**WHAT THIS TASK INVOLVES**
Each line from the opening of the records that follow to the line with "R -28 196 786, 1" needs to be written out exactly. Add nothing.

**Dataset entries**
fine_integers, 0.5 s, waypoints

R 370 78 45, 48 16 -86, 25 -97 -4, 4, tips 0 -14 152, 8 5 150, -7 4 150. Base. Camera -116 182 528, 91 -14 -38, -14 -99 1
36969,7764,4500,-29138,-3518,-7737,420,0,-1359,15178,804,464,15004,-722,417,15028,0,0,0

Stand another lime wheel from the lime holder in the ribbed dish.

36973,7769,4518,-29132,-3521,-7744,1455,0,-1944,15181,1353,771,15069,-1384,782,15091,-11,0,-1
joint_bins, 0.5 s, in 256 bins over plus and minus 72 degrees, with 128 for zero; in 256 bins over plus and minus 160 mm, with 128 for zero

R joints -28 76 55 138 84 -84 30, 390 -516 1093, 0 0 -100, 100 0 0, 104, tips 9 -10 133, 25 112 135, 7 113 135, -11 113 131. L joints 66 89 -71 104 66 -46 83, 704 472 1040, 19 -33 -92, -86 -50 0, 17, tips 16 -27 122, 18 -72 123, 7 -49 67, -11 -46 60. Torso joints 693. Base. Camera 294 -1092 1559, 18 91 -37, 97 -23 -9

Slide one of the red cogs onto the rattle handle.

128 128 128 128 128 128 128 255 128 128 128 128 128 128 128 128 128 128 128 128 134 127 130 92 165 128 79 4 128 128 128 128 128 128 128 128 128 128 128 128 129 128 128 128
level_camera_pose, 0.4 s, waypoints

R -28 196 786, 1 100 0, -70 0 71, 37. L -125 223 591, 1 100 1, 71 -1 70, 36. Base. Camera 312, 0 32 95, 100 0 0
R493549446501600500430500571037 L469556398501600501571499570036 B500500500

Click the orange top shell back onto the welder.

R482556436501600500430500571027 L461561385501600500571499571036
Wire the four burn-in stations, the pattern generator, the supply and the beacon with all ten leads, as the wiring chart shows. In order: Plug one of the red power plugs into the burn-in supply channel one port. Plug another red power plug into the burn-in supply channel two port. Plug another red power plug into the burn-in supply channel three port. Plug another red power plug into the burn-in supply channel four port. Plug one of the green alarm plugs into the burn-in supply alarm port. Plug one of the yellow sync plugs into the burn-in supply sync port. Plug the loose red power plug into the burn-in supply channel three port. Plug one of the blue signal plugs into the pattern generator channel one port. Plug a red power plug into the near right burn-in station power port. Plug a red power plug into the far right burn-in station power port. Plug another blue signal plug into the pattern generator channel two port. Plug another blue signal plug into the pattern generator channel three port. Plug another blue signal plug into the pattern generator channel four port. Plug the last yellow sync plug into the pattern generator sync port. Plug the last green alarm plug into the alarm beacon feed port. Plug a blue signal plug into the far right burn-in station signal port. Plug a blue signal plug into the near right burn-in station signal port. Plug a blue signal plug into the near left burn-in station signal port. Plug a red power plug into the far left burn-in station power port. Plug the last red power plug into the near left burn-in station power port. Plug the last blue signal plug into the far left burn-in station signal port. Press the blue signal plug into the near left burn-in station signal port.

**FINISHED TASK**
fine_integers, 0.5 s, waypoints

R 370 78 45, 48 16 -86, 25 -97 -4, 4, tips 0 -14 152, 8 5 150, -7 4 150. Base. Camera -116 182 528, 91 -14 -38, -14 -99 1
36969,7764,4500,-29138,-3518,-7737,420,0,-1359,15178,804,464,15004,-722,417,15028,0,0,0

Stand another lime wheel from the lime holder in the ribbed dish.

36973,7769,4518,-29132,-3521,-7744,1455,0,-1944,15181,1353,771,15069,-1384,782,15091,-11,0,-1
joint_bins, 0.5 s, in 256 bins over plus and minus 72 degrees, with 128 for zero; in 256 bins over plus and minus 160 mm, with 128 for zero

R joints -28 76 55 138 84 -84 30, 390 -516 1093, 0 0 -100, 100 0 0, 104, tips 9 -10 133, 25 112 135, 7 113 135, -11 113 131. L joints 66 89 -71 104 66 -46 83, 704 472 1040, 19 -33 -92, -86 -50 0, 17, tips 16 -27 122, 18 -72 123, 7 -49 67, -11 -46 60. Torso joints 693. Base. Camera 294 -1092 1559, 18 91 -37, 97 -23 -9

Slide one of the red cogs onto the rattle handle.

128 128 128 128 128 128 128 255 128 128 128 128 128 128 128 128 128 128 128 128 134 127 130 92 165 128 79 4 128 128 128 128 128 128 128 128 128 128 128 128 129 128 128 128
level_camera_pose, 0.4 s, waypoints

R -28 196 786, 1 100 0, -70 0 71, 37. L -125 223 591, 1 100 1, 71 -1 70, 36. Base. Camera 312, 0 32 95, 100 0 0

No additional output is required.